Saturday, April 4, 2020

Brazilian-Style Beef Stroganoff


I didn't realize that Brazilian Beef Stroganoff was a thing until recently.  We love the Americanized "Russian" version I make when I make Spaetzle noodles, so I gave this one a try.  It's really creamy, using actual cream instead of sour cream.  There are a few other differences, like the addition of tomato sauce instead of beef broth, that makes this quite different.  Another change is that it is usually served over rice, with French Fries on the side.  This reminded me of Portugal so much; always eating rice and fries with meat dishes.  Yum!
Brazilian-Style Beef Stroganoff
adapted from The Amazing Flavors of Brazil

3 Tbsp unsalted butter
2 Tbsp extra-virgin oil
1 medium onion, finely chopped
500g fresh mushrooms, whole (optional- I omitted)
1-2 lbs beef steak of choice, cut into thin strips
1 Tbsp flour
200ml tomato passata* (I used 400ml for more sauce; see note below)
2 Tbsp ketchup
1 Tbsp Dijon mustard
1 Tbsp Worcestershire sauce
200ml thickened cream (heavy cream- about 1 cup)
½ bunch parsley, finley chopped
Salt and pepper
Steamed rice, to serve
Chips (French fries), to serve (I bought frozen ones and oven-baked them)

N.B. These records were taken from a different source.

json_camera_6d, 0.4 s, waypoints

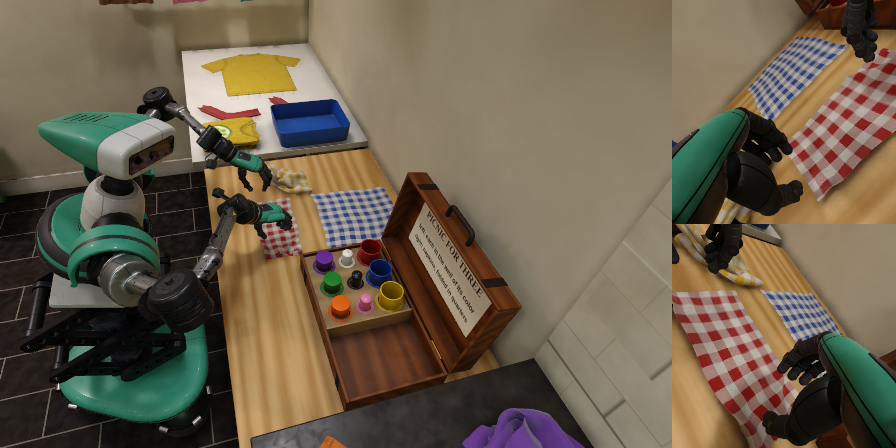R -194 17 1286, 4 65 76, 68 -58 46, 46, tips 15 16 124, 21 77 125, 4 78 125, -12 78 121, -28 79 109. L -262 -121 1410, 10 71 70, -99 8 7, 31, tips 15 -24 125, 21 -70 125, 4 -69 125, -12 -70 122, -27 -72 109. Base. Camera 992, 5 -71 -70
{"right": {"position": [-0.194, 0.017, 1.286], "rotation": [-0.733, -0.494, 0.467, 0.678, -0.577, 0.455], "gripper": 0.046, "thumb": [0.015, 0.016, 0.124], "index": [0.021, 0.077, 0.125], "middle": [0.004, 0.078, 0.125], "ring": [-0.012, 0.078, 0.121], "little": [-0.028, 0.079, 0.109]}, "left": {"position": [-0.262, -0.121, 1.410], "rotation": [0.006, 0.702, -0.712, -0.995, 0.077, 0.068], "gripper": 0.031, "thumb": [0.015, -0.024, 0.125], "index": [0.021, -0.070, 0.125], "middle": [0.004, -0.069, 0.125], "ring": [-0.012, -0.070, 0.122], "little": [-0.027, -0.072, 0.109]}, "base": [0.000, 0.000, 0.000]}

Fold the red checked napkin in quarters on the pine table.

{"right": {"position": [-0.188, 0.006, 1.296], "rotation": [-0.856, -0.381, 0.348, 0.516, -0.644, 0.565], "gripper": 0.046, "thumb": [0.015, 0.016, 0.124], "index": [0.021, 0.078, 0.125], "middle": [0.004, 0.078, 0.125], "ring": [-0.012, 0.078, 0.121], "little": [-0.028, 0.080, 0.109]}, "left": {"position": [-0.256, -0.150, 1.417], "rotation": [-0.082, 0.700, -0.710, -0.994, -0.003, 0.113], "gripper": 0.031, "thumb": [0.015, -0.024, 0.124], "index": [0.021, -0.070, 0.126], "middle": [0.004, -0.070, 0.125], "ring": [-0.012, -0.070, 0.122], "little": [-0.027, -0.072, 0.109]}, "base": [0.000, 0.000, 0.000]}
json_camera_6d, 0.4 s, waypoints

1. In a large frying pan, heat 2 Tbsp butter with 1 Tbsp olive oil. Fry the onion over medium-low heat for 5-6 minutes or until soft and transparent. Add the mushrooms (if using) and fry, stirring occasionally, for about 5 minutes or until they change color. Remove from pan and set aside.

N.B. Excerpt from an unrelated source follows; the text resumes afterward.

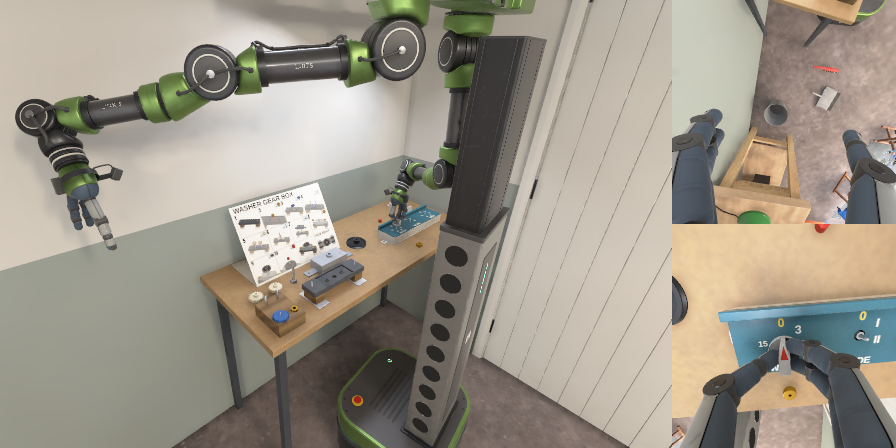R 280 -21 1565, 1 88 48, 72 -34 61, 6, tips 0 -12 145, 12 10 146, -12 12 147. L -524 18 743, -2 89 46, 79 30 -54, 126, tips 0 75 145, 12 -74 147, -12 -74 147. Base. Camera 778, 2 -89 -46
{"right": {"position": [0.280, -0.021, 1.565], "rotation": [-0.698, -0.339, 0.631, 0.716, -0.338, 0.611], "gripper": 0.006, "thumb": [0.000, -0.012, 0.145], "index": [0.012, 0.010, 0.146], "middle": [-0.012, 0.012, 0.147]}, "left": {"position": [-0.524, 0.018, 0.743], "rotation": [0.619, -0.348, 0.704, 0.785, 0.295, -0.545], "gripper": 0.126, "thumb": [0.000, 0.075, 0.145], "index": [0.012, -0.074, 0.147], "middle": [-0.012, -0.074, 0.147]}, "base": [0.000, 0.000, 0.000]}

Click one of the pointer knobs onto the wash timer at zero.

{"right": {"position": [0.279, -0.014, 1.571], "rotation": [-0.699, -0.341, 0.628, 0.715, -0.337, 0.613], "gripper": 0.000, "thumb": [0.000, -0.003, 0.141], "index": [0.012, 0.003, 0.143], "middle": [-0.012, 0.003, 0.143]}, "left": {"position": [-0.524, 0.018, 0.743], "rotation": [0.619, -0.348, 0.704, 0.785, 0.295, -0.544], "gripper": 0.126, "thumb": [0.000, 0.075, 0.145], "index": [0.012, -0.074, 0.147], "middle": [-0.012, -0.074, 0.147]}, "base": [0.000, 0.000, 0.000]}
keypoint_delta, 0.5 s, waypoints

2. Turn the heat to high and add 1 Tbsp butter and 1 Tbsp of oil to the same frying pan. Quickly season the beef with salt and pepper and sprinkle with flour to coat. When the pan is smoking hot, throw in the beef and quickly stir-fry (about 2 minutes) until golden. Stir in back the onion and mushroom mixture and all the juices.

3. Add tomato passata, ketchup, Worcestershire sauce and cream. Reduce the heat to medium and stir for a further 2-3 minutes or until thick. Adjust seasoning according to taste. Turn the heat off and stir in parsley. Serve immediately with extra parsley, rice and chips.

*Tomato Passata is a thick Italian tomato sauce.  Just use canned tomato sauce if needed.  400ml would be around the same size as a standard American can.